Meta announced on June 22 that Kunal Shah, founder of Indian fintech company Cred, will succeed Will Cathcart as head of WhatsApp after nearly seven years in the role [1, 2, 3, 4]. Cathcart will take on a new position at Meta focused on building products using artificial intelligence, saying "WhatsApp is in the strongest position it’s ever been — and that felt like the right moment to step back" [5].

Cred, based in Bengaluru, rewards users for timely credit card payments and has about 17 million users since its founding in 2018 by Shah, who also previously founded another Indian payments startup, FreeCharge [6, 7, 2]. Meta is investing $900 million to acquire a roughly 20% minority stake in Cred as part of the leadership transition [5, 8, 1, 2]. Despite the investment, Shah emphasized Meta will have no access to Cred's member data [6].
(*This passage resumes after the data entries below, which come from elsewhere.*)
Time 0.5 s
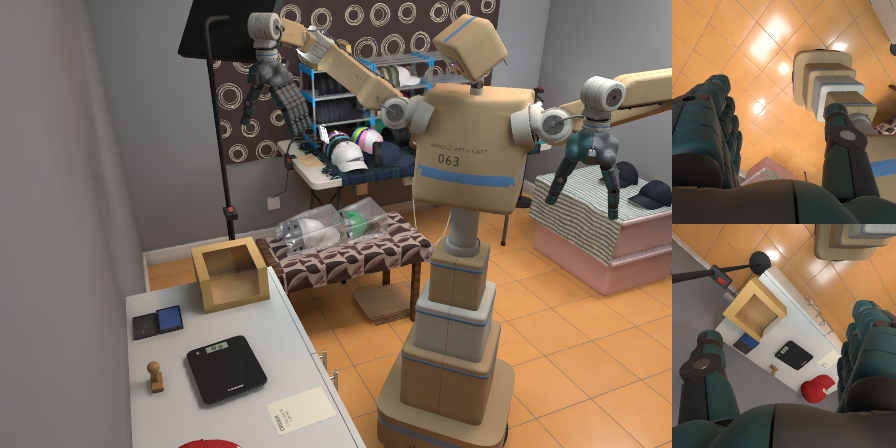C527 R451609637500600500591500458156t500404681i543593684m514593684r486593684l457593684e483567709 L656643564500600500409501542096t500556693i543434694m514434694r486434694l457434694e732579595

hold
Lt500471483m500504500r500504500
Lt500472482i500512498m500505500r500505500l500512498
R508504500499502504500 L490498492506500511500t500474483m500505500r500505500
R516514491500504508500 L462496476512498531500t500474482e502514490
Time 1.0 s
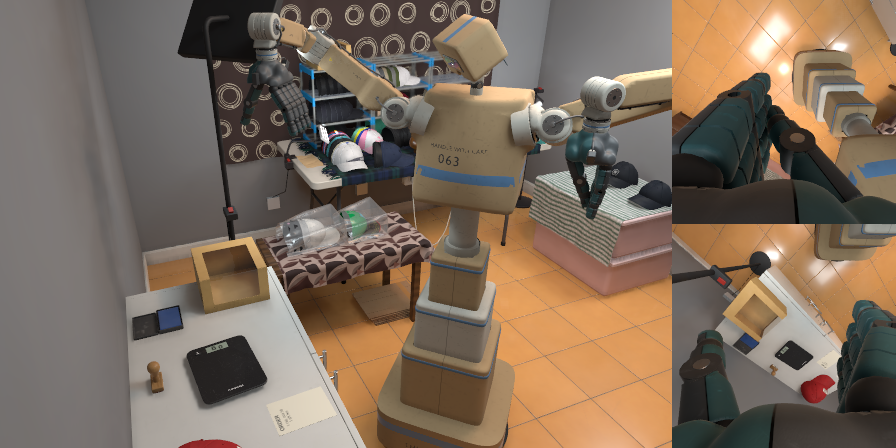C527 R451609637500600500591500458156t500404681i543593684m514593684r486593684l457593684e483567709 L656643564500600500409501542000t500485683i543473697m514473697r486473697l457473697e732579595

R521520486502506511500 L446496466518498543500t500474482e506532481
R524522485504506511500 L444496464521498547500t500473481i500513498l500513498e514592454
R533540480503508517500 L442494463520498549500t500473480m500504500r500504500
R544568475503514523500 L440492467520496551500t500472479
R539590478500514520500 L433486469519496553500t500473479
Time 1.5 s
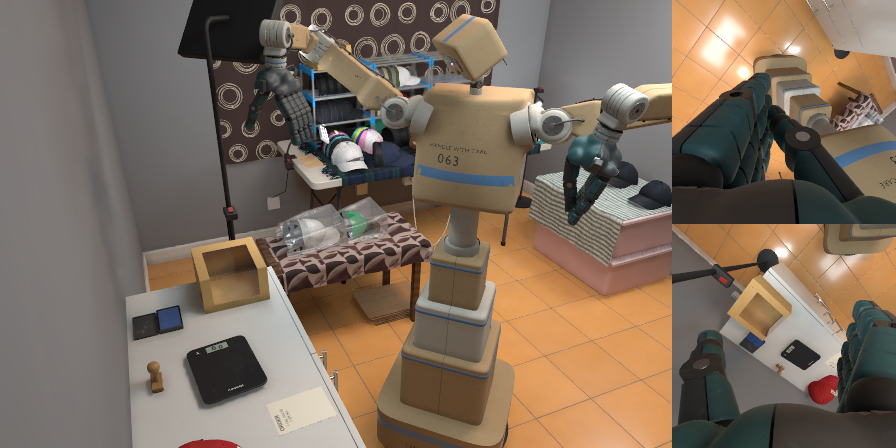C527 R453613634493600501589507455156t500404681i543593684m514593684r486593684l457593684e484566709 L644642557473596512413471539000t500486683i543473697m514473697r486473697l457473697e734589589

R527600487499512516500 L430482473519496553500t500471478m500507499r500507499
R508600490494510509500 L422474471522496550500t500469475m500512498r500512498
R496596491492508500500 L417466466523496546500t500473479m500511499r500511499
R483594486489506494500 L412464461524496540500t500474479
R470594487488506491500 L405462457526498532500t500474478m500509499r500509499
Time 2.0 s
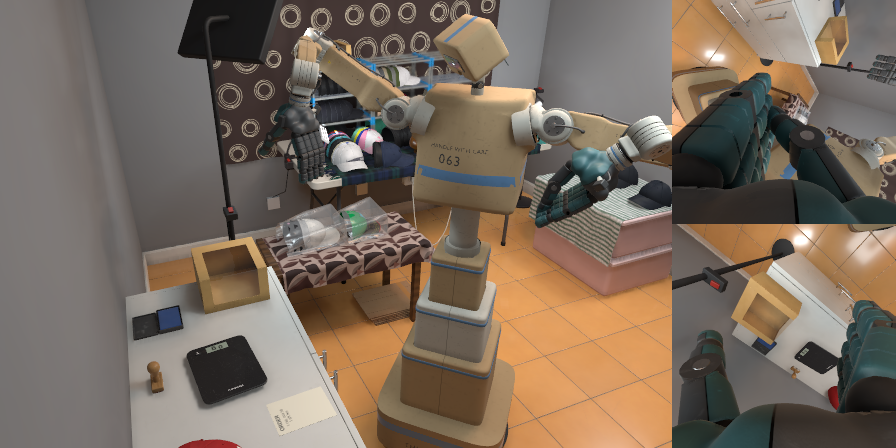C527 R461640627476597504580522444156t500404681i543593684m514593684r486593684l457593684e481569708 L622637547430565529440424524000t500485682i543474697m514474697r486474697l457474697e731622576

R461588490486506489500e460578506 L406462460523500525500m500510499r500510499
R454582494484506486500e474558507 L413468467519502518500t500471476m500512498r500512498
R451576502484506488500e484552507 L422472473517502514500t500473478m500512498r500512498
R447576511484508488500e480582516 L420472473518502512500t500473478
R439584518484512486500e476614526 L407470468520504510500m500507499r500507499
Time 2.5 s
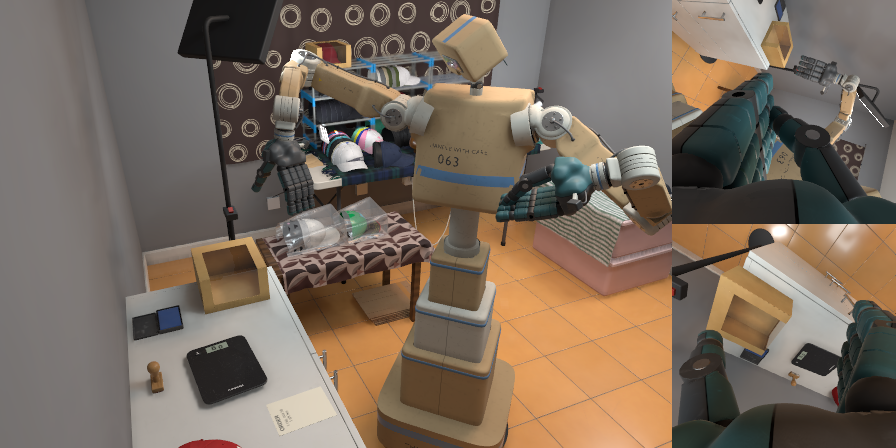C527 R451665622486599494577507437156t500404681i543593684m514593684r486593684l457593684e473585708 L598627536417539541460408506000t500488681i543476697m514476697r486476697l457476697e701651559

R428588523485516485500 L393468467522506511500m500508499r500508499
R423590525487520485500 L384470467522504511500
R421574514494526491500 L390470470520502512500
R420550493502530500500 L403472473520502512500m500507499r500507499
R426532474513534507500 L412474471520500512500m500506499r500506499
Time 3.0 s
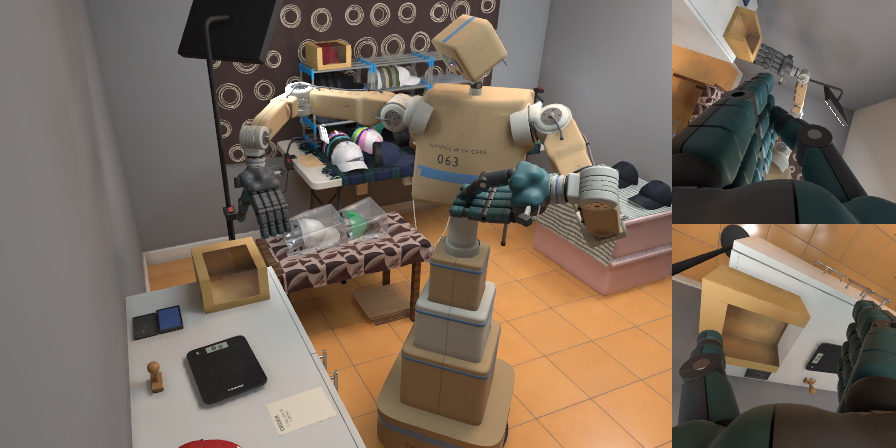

WhatsApp has over 3 billion users globally and about 500 million in India, which remains its largest and fastest growing market [6, 5, 7, 3]. Meta aims to expand WhatsApp’s monetization in India and beyond using tools like ads, paid subscriptions, payments, business services, and AI technologies [6, 8, 7]. Meta chief product officer Chris Cox described Shah as "one of India’s most respected entrepreneurs, a serious thinker, and a deeply good person" after consulting market leaders on WhatsApp's direction [9, 3]. Shah will step down as Cred CEO but retain personal shares and relocate to Meta’s Menlo Park headquarters to lead WhatsApp’s next phase [5, 4].

Mark Zuckerberg praised Shah’s "builder mentality and global perspective," calling Cred "one of India’s most important technology companies" and expressing eagerness to "continue to make WhatsApp the best service for billions of people and millions of businesses" [6].

The change comes as WhatsApp faces regulatory scrutiny in India over privacy concerns and data sharing with Meta [6]. Meta values Cred at $4.5 billion post-money following the investment [1, 3]. On June 22 to 23, Meta completed the $900 million transaction to acquire its stake in Cred [5, 8, 10, 1, 2].